Lowering Your Blood Pressure with Exercise
Maintaining healthy blood pressure is a critical part of maintaining general health. Blood pressure is the force blood exerts against the walls of your arteries. This force is primarily a function of how hard your heart is pumping and how much resistance to that blood flow your arteries are exerting. Resistance can come from the narrowing of arteries as we age or as a function of poor diet, inflammation, and other factors.
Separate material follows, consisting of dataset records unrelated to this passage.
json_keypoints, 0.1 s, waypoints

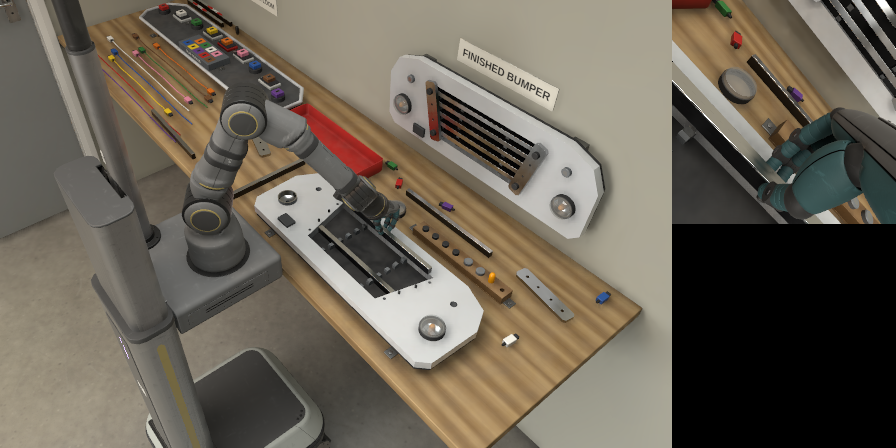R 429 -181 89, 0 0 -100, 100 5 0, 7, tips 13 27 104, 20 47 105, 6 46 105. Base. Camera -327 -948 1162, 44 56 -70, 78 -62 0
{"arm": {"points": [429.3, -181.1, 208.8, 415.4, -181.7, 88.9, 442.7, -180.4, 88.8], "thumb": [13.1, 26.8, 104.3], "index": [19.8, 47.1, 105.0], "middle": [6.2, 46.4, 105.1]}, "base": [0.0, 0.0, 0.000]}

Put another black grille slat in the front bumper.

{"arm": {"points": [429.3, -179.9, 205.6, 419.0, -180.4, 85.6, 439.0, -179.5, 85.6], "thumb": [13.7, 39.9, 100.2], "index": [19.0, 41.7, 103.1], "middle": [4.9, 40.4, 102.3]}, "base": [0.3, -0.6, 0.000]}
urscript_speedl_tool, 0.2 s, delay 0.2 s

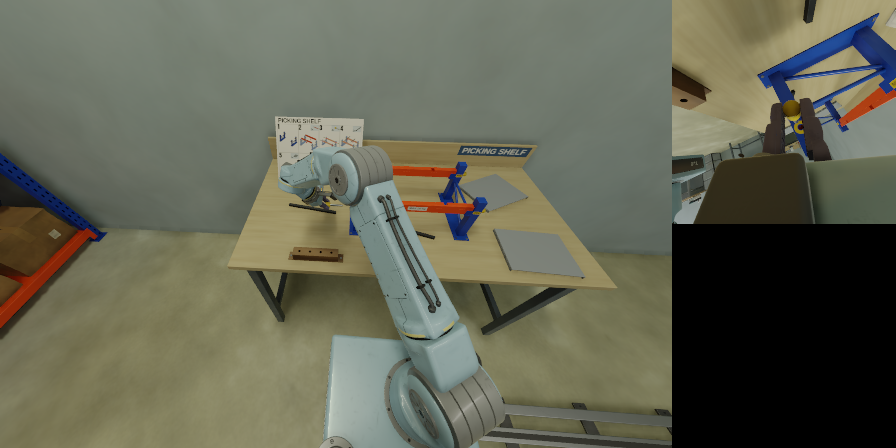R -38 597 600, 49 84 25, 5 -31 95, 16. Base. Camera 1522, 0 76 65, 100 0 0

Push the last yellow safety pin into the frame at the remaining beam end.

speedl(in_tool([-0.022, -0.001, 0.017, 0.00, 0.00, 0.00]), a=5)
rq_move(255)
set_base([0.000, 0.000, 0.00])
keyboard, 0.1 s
High blood pressure can, over time, lead to heart disease and increase the risk of stroke. Because of these increased risks, it’s important to work with your health care provider to maintain healthy blood pressure.
Blood pressure guidelines have evolved over the years; the latest guidelines provide the following ranges:
Systolic (upper number): Less than 120
Diastolic (lower number): Less than 80
Systolic (upper number): 120-129
Diastolic (lower number): Less than 80
High Blood Pressure Stage 1:
Systolic (upper number): 130-139
Diastolic (lower number): 80-89
High Blood Pressure Stage 2:
Systolic (upper number): 140 or higher
Diastolic (lower number): 90 or higher
Systolic (upper number): Higher than 180
Diastolic (lower number): Higher than 120
Exercise and diet can help lower your blood pressure and keep it at healthy levels. Try the following tips to improve your blood pressure:
1. First, Get the Green Light from Your Doctor
No matter what your blood pressure level, make sure your general health is where it needs to be to take on an exercise program. Let your doctor know that you’d like to use exercise and other lifestyle changes to lower your blood pressure. Your doctor will help determine what is safe for you. Your doctor may also prescribe medication based on your blood pressure and other risk factors.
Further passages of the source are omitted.